Pfffftttt! May as well eat it…
Here’s a wrap of all the events of God Save The Queen Round:
Everybody, this is Ricky…I pay him to be my friend!!
- The Bullies ease past the Saints thanks to a good group of young pups and one old, flamboyant Dog…setting up a sickening post-match love-in between Aker and Ricky O, who acts as his manager when he’s not mangling the English language as a boundary rider. Ross Lyon is frustrated at the inconsistency of his side…so it looks like he is finally embracing the St Kilda culture!
Wow…so this is what winning feels like!
- The Power find yet another way to screw up their finals hopes – this time they concede seven goals to zip in the final term as Carlton score an amazing victory. While it was a great occasion for Brett Ratten’s boys, Mark Williams can wonder how his side can get any chokier!
NEWSFLASH! Someone other than Brown or Bradshaw just kicked a goal for Brisbane!!
- Fremantle were not even good enough to choke away a final-quarter lead as Brisbane won their fourth straight to stay on track for a top-four challenge. But beware the Dockers…the most dangerous losers in the AFL!
Another failed test…perhaps these Tigers should go back to school!
- Another test for Richmond…another ‘F’! The Tigers fall to pieces after half time as the Crows romp it in with midfielder Scott Thompson kicking six goals. This craptacular performance prompted Terry Wallace to forecast yet another overhaul of his side…but that won’t be much help. Plough can drop as many guys as he likes…he can only replace them with other Richmond players!
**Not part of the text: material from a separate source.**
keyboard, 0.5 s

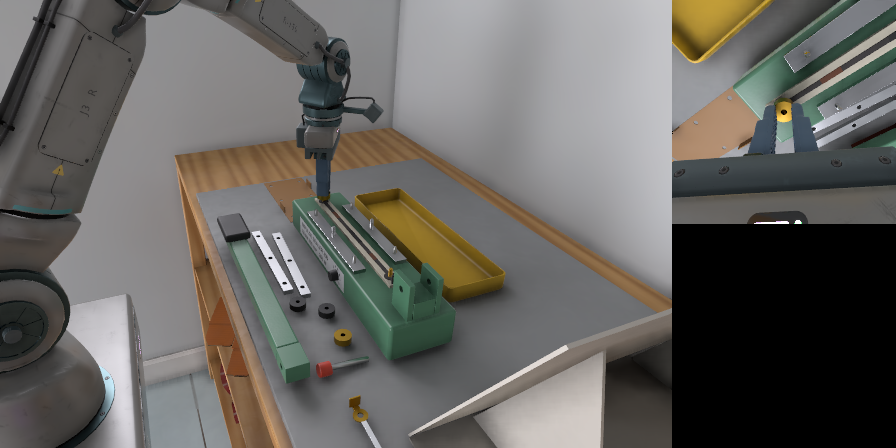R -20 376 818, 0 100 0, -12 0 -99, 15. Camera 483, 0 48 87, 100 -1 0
Essendon’s worst nightmare!
- Hawthorn overpower Essendon in the second half as Buddy Franklin does it again…well, kicks a shitload of goals at least! Alastair Clarkson praised his young star for sticking it to his critics…though nobody has ever actually criticised his on-field play. If Buddy really wanted to prove doubters wrong, he should not get kicked out of nightclubs by bouncers and talk politely to ladies…that’ll show ’em!
Fixing matchups or playing Scrabble? Either way, Paul Roos whistles while he works another miracle…
- The West Coast and Sydney produce yet another classic…this time it’s the Swans who stage a massive comeback and Jude Bolton snatches the lead in the final minute for an amazing five-point win! While Sydney’s senior players stepped up when it counted, it will be interesting to see how they go next week without Adam Goodes. Because he has to get suspended this time, doesn’t he? Ah…nup!
The head may be sacrosanct but for Mr Reprimand, it makes a nice target!